玉姝坐在陆峰对面,边烤火边执起片刀细看。这把刀精铁打制,确实是官制。
她在这边翻来覆去看的仔细,也勾起了宋成的兴致,凑过来,对玉姝道:“小娘子,这刀是那班贼匪所用?”
玉姝嗯了一声。宋成神色一滞,嘀咕一句,“蒋楷好大胆子。”
用官家兵器,行恶匪之事也就罢了。关键是,刀把上花纹繁复,其中居然阴刻一枚绿豆大小的蒋姓族徽,若不细看,根本看不出来。玉姝把这族徽指给宋成,宋成骂了句,“蠢货。”
玉姝自嘲一笑,想不到真叫她给说中了。蒋楷果真不安于做刺史,想要隧葬。
祖父就曾因纪侯王慎府中放了几支为其父亲陪葬用的长矛诛了他三族。听说,那些长矛都生锈了。官制刀上刻着蒋姓族徽,且看赵旭如何处置蒋楷。
凉州刺史,从三品,有调兵职权。蒋楷前任,应该也是柳维风的心腹。凉州地界儿,柳维风究竟安插了哪些人?
玉姝一概不知。
按理说,她应该叫柳维风一声叔公。可她跟柳媞不甚亲近,连带着对柳维风也很抗拒,逢至过年才匆匆见上一面。她记得蒋超,也是因为柳媞极喜欢的一支玉如意,是蒋超送的。柳媞每次把玩那支玉如意,都要提一两句蒋超如何如何。

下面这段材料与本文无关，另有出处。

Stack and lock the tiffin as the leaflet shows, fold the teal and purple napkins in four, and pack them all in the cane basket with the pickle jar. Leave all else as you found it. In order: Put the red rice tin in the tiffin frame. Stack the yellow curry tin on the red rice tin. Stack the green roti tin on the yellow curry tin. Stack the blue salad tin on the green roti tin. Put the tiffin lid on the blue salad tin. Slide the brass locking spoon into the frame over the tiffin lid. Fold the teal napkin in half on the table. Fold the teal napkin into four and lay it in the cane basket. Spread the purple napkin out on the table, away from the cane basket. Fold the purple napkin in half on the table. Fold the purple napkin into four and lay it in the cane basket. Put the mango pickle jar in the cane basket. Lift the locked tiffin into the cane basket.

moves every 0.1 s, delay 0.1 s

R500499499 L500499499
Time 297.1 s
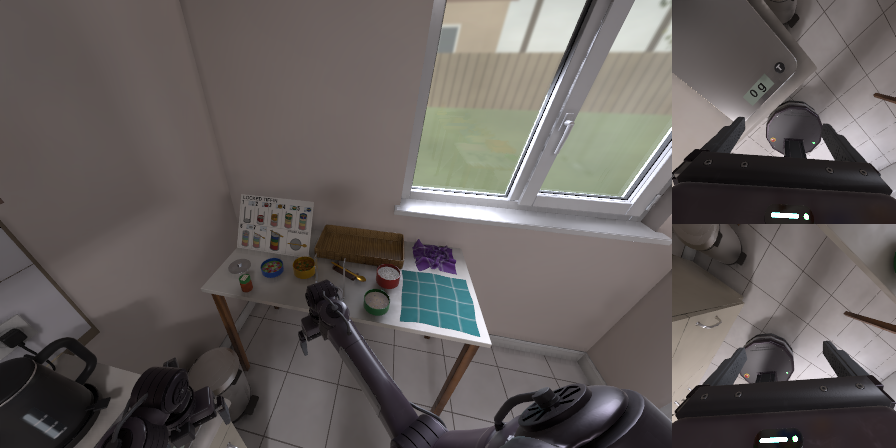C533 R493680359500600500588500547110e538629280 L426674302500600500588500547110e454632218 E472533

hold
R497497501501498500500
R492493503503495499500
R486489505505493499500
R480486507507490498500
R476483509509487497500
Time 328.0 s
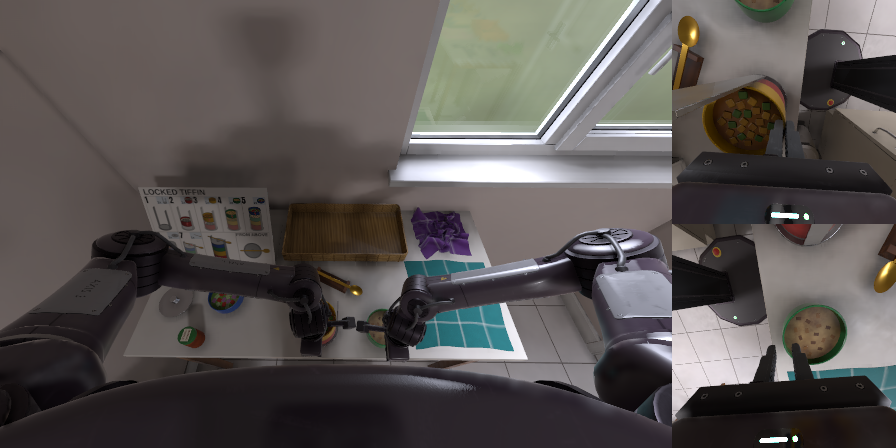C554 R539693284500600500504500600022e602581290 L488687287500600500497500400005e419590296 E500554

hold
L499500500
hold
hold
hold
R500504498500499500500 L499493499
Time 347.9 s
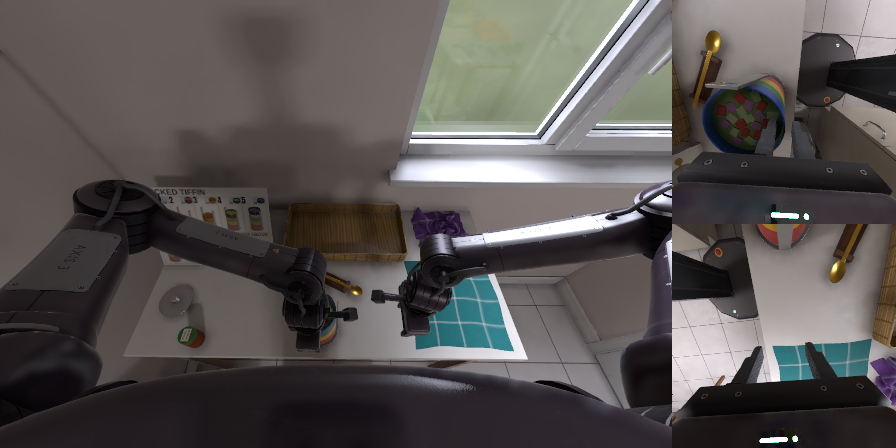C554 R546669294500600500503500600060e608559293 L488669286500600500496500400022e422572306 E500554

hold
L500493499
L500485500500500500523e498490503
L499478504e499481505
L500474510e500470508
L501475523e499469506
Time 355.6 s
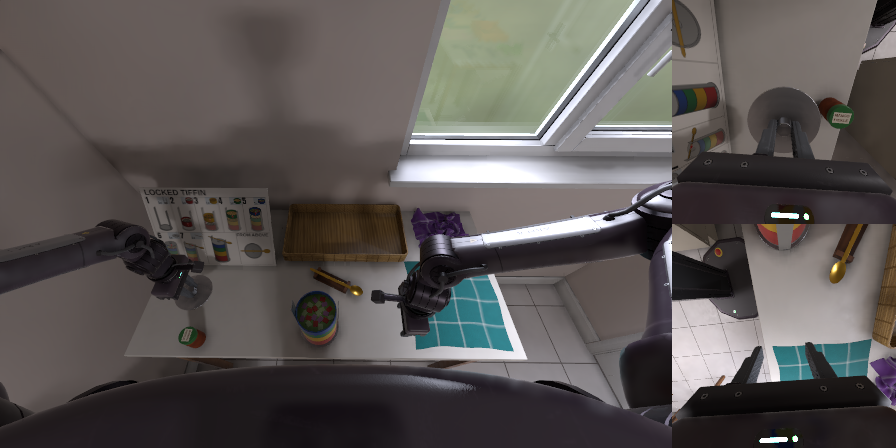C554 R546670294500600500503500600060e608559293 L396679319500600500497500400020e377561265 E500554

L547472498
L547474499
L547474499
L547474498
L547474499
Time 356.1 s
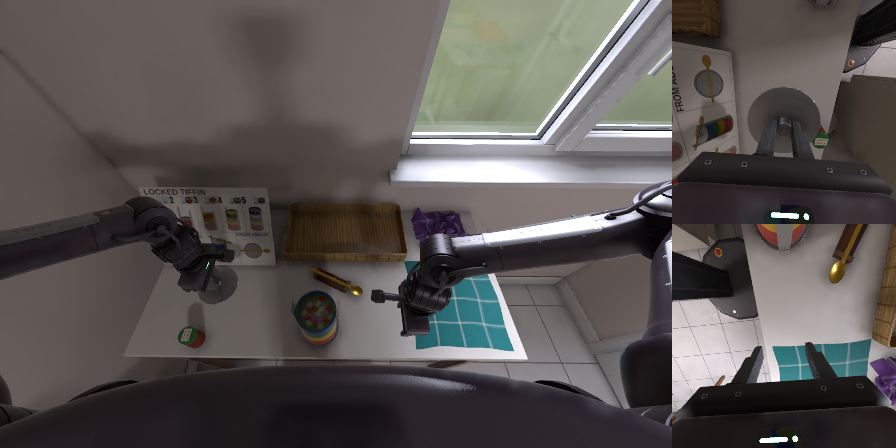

玉姝将此事前因后果又再梳理一遍,蠢笨的那个或许不是蒋楷而是蒋蓉。
因为被玉姝在大庭广众落了面子,蒋蓉怀恨在心,想要报复,回到凉州城便纠集人手来取她性命。羊角坡出了名的马贼闹得凶,他们在此地被杀,全推到马贼身上就完了。
那蒋蓉必定当她们是一般妇孺,没想到老包和张氏都是练家子。
偷鸡不成蚀把米,留下了能置蒋楷于死地的证据。
想那蒋蓉做这件事定是瞒着蒋楷的,不过以蒋蓉的鲁钝能瞒的了多久?
正想着,慈晔走过来,凑到宋成耳边低语几句。宋成眉头拧成川字,沉吟道:“无妨,他并非为了我们。”
玉姝见他二人神色有异,便问:“何事?”
宋成没想到她有此一问,愣了愣,还是压低声音,老实作答,“百里恪在凉州。”
百里恪?谁啊?
玉姝颦了颦眉。果真一朝天子一朝臣,现在的朝堂换另一批人在混了。
“左都御史,百里恪。赵旭心腹。”声音压的更低,只有他跟玉姝能听得清楚。
玉姝眸光一亮,想什么来什么,掂了掂手中片刀,小声咕哝,“太好了,这把刀有去处了。”
既是赵旭心腹,定然不会与蒋楷同流合污,比凉州的官靠的住。不过,如何跟这个百里恪搭上关系?
宋成大致猜到玉姝要做什么,但他并不说穿,静静等玉姝吩咐。